In order to record CAEPs in CI recipients, aided CAEPs or electrically evoked cortical auditory evoked potentials (eCAEPs) can be measured. When measuring eCAEPs, the stimulus bypasses the speech processor and is directly transmitted to the implanted device, therefore eradicating any pre-processing effects created by the CI (18, 19). For CI recipients specifically, aided CAEPs have been used to not only assess auditory functioning and record developmental changes that occur post-implantation but also to assist in device programming (10, 20, 21). The aided CAEP response is modified by the CI settings and can therefore be used to determine the effects of various signal processing strategies on evoked neural activity (13).
Groenen et al. (10) compared aided CAEP latencies between adult CI recipients whose aided speech perception performance 2 years post-implantation was rated to be either “moderate” or “good” based on several speech perception tests. Results demonstrated that adult CI recipients with “good” speech perception outcomes obtained aided CAEP latencies and amplitudes that correlated with age-matched, normal hearing adults (10). However, adult CI recipients with “moderate” speech perception outcomes presented with reduced P2 amplitudes compared to CI recipients with “good” speech perception outcomes. The study suggested that the reduced P2 amplitude in users with “moderate” and speech perception provided evidence that the cochleotopical organization of the auditory cortex was less distinct than in these CI recipients with “good” speech perception outcomes (10).

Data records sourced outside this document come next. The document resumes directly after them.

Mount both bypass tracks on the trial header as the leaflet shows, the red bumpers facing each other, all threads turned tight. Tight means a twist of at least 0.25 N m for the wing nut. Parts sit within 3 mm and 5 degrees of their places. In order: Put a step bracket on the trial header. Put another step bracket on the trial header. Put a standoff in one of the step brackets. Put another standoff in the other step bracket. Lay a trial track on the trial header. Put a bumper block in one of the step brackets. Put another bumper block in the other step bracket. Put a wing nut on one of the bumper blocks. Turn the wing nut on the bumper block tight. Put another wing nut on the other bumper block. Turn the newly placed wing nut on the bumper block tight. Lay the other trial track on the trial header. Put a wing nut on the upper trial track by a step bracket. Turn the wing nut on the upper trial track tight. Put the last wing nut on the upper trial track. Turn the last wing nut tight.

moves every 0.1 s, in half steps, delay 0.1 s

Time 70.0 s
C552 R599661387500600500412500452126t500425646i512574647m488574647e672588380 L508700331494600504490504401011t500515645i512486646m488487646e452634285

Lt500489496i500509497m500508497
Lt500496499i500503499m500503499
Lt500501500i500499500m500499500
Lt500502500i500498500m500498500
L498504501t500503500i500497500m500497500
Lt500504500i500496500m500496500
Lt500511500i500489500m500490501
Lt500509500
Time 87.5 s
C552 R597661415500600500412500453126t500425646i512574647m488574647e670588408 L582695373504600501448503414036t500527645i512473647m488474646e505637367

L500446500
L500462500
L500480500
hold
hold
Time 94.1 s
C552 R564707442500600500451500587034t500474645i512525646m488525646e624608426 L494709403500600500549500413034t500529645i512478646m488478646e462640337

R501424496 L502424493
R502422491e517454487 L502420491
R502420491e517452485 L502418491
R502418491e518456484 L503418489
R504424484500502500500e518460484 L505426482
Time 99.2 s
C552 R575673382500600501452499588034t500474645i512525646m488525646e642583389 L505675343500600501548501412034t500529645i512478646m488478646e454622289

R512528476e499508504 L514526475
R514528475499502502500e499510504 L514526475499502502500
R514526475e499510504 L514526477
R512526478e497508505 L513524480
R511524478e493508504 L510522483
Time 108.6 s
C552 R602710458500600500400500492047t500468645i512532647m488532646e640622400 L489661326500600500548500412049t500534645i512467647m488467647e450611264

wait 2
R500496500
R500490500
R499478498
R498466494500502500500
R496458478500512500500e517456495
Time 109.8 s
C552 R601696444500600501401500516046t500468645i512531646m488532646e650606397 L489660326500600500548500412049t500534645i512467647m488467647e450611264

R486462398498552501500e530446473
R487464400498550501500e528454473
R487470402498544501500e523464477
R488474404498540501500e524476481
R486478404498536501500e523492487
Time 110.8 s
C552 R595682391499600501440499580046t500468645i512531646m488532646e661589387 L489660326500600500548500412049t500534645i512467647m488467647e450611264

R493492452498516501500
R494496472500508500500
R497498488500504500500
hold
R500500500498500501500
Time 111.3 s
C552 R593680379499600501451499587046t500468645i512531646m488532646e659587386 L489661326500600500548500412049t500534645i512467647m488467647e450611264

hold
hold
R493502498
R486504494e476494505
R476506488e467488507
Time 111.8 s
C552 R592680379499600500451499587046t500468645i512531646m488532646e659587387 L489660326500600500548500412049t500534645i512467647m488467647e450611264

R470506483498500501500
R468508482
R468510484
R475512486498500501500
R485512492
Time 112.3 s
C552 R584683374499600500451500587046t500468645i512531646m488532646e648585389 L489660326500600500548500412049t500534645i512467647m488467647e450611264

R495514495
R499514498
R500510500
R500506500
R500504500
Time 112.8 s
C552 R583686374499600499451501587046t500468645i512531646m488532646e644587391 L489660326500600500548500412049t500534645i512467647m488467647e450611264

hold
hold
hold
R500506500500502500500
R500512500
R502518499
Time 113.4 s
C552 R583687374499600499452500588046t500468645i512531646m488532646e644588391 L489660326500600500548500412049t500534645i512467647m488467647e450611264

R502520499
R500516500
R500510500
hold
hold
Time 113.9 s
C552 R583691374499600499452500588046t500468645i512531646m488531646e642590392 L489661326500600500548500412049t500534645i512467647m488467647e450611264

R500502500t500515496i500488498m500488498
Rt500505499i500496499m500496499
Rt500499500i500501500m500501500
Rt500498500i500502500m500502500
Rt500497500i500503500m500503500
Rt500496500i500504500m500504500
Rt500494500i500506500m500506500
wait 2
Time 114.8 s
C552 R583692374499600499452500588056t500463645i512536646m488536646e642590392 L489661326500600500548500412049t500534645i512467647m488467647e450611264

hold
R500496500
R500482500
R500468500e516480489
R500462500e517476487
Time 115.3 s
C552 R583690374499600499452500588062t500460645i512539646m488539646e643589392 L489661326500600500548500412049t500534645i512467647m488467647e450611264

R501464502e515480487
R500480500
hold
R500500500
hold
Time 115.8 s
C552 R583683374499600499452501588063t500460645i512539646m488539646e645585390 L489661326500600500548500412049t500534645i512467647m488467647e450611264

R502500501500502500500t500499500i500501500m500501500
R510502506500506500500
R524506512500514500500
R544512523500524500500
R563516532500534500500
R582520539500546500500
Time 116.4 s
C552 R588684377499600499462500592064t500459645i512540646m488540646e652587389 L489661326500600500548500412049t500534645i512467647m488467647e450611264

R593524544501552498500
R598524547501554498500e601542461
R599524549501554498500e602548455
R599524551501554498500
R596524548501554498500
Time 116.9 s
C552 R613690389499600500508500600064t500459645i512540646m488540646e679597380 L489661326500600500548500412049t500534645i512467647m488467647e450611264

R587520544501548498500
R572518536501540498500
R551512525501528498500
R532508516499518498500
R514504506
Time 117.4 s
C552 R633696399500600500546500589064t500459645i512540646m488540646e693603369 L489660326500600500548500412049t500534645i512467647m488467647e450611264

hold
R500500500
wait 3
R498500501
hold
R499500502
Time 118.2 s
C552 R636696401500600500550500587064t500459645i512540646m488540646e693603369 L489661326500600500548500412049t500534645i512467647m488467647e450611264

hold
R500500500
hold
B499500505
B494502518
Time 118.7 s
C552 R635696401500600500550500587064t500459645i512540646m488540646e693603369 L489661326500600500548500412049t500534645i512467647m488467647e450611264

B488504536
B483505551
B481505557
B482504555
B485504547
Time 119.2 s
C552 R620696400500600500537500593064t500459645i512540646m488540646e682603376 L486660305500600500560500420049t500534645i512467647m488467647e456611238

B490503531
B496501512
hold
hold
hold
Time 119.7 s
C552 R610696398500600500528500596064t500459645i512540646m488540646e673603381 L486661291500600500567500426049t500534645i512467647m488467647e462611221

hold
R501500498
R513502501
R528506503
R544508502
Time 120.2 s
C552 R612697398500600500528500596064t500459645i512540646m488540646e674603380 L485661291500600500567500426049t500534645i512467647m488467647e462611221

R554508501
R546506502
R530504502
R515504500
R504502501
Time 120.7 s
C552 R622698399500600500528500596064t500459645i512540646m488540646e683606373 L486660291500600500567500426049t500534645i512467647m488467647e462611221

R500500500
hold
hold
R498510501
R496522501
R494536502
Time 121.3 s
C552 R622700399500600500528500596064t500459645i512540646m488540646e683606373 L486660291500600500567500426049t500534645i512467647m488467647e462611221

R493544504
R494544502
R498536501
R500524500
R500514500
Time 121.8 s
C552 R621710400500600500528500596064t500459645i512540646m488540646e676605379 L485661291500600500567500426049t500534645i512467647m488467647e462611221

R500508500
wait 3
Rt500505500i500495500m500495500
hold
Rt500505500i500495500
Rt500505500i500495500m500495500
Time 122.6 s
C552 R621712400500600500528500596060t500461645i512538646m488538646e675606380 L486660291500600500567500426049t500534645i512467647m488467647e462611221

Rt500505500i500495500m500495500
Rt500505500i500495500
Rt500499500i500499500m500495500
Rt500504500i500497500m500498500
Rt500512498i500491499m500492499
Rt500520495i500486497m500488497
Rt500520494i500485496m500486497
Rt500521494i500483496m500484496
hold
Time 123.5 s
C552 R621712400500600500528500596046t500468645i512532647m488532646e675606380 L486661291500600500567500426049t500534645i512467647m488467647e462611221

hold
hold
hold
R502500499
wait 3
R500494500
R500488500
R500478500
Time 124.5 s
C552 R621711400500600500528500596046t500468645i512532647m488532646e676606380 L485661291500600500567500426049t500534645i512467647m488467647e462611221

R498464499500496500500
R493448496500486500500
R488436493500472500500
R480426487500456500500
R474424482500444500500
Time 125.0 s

Kelly et al. (3) also found similar latencies and amplitudes for CAEPs with well-defined morphology in normal hearing adults and aided CAEPs in post-lingually deafened adult CI recipients with at least 1 year of CI experience. However, results indicated that those CI recipients who were good performers, presented with a decreased P1 amplitude and an increased N1 amplitude when compared to poorer performing CI recipients (3). Aided CAEPs may consequently be used to predict an individual's performance with a CI (10) as speech perception outcomes correlate with aided CAEP amplitudes in adult CI recipients (3, 10, 13).
Aided CAEPs have been found to be reliably recorded in the sound field for individuals with and without a digital HA (6, 14, 22) as well as in CI recipients (18). Tremblay et al. (6) determined the short term test-retest reliability of a specific CAEP, namely the acoustic change complex, in seven normal hearing individuals between 23 to 31 years of age using naturally produced speech stimuli. The intra-class correlation (ICC) statistic of the grand mean responses indicated high short term test-retest reliability when CAEPs were recorded from the same individual [(6); ICC = moderate to good across individuals]. The study concluded that changes in the morphology of the CAEP response noted over a short period of time are therefore likely to reflect changes in neural activation in response to speech.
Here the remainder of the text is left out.